そのため、まずは前処理の内容を確認します。
今回はPyTorchで用意されているMNISTのDatasetを使いますので必要な前処理は下記だけとなります。
- ロードしたデータをPyTorchのTensor型に変換
- 標準化
ちなみに、画像ファイルの前処理であれば下記のような処理を行ったりします。
- JPGファイルをPIL(pillow)にロード
- PILからPyTorchのTensor型に変換
- 標準化
- データ拡張
次にネットワークモデルの入出力を確認します。
PyTorchで画像データを扱う場合、ネットワークモデルで処理するデータ形状はチャンネルファーストとなります。つまり(Channel, Height, Width)の順番です。ndaarayやPIL形式の場合、(Height, Width, Cannel)なので注意が必要です。といっても前処理の「Tensor型に変換」により自動的にチャネルファーストに変換してくれます。
また、ネットワークモデルでは(ミニ)バッチのデータに対して処理を行うので、モデルに入力するデータ形状は先頭にバッチサイズNの軸を追加して(N, C, H, W)となります。
例として、MNIST画像データとモデルの入出力関係を図示します。

図中では、バッチサイズを5としてモデルに入力しています。(モデルとしてはバッチサイズはいくつでも入力できますが、あくまで図中の説明ではバッチサイズを5としています。
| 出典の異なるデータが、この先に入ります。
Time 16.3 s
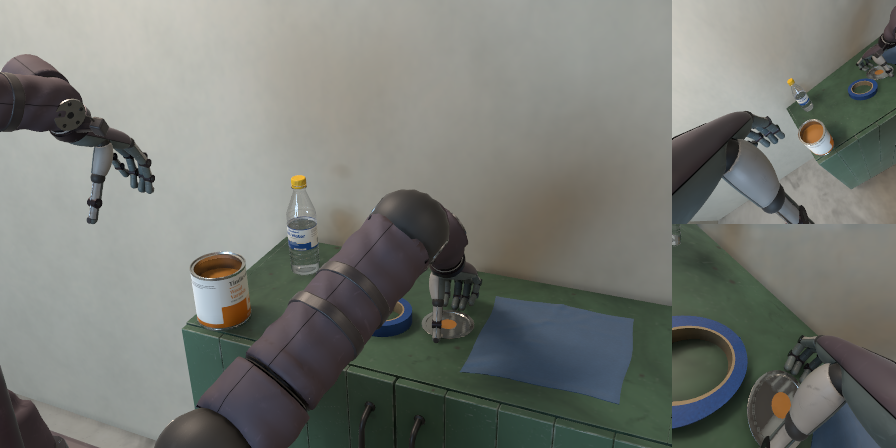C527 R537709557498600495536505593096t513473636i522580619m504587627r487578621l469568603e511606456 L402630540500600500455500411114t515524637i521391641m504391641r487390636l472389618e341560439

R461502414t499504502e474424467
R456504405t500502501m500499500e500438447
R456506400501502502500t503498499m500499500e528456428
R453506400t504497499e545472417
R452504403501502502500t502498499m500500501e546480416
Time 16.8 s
)
MNIST分類は10クラス分類なので、モデルの出力は(バッチサイズ、クラス数の10)となります。
(補足)バッチサイズNの軸は、DataLoaderからデータを取り出す際に自動的に追加されますので、Datasetで取り出されるデータ形状はバッチサイズNの軸がない形状の(C, H, W)とします。
以上で前処理とモデルの入出力が確認できました。
2. Datasetの作成
次にDatasetの作成についてです。
Datasetとは文字通りデータの集まりですが、PyTorchにおけるDatasetはデータに前処理を自動で適用し、データを1つずつ取り出すことができます。
教師あり学習の場合は、Datasetにデータとラベルをセットにして格納し、取り出すときもデータとラベルをセットで取り出すことができます。

Datasetの作成は次の手順で行います。
- 前処理 transform を設定する
- transform を Dataset に適用して作成する
また、Datasetは学習に使用する訓練用Datasetと評価に使用する検証用Datasetを2つ作成します。
実際のコードを見てDataset作成の方法を確認していきます。
が、その前に今回使用するモジュールを一式インポートしておきます。
# モジュールのインポート
import torch
import torch.nn as nn
import torch.nn.functional as F
import torch.optim as optim
from torchvision import datasets, transforms
import numpy as np
import matplotlib.pyplot as plt
from tqdm import tqdm
下記がMNISTの訓練用と検証用のDatasetを作成する一連のコードです。
#データ前処理 transform を設定
transform = transforms.Compose(
[transforms.ToTensor(), # Tensor変換とshape変換 [H, W, C] -> [C, H, W]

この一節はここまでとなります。